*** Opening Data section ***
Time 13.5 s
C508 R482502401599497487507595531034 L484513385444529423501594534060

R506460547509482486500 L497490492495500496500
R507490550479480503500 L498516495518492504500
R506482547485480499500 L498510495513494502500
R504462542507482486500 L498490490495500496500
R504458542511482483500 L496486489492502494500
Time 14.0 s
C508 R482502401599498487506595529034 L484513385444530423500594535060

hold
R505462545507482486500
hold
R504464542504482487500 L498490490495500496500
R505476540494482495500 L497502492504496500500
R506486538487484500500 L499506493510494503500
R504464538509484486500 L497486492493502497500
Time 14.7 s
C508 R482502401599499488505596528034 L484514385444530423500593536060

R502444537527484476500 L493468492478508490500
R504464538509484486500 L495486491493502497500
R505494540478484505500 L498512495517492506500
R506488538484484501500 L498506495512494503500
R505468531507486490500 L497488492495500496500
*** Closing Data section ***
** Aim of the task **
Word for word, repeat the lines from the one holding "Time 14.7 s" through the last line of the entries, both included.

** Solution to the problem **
Time 14.7 s
C508 R482502401599499488505596528034 L484514385444530423500593536060

R502444537527484476500 L493468492478508490500
R504464538509484486500 L495486491493502497500
R505494540478484505500 L498512495517492506500
R506488538484484501500 L498506495512494503500
R505468531507486490500 L497488492495500496500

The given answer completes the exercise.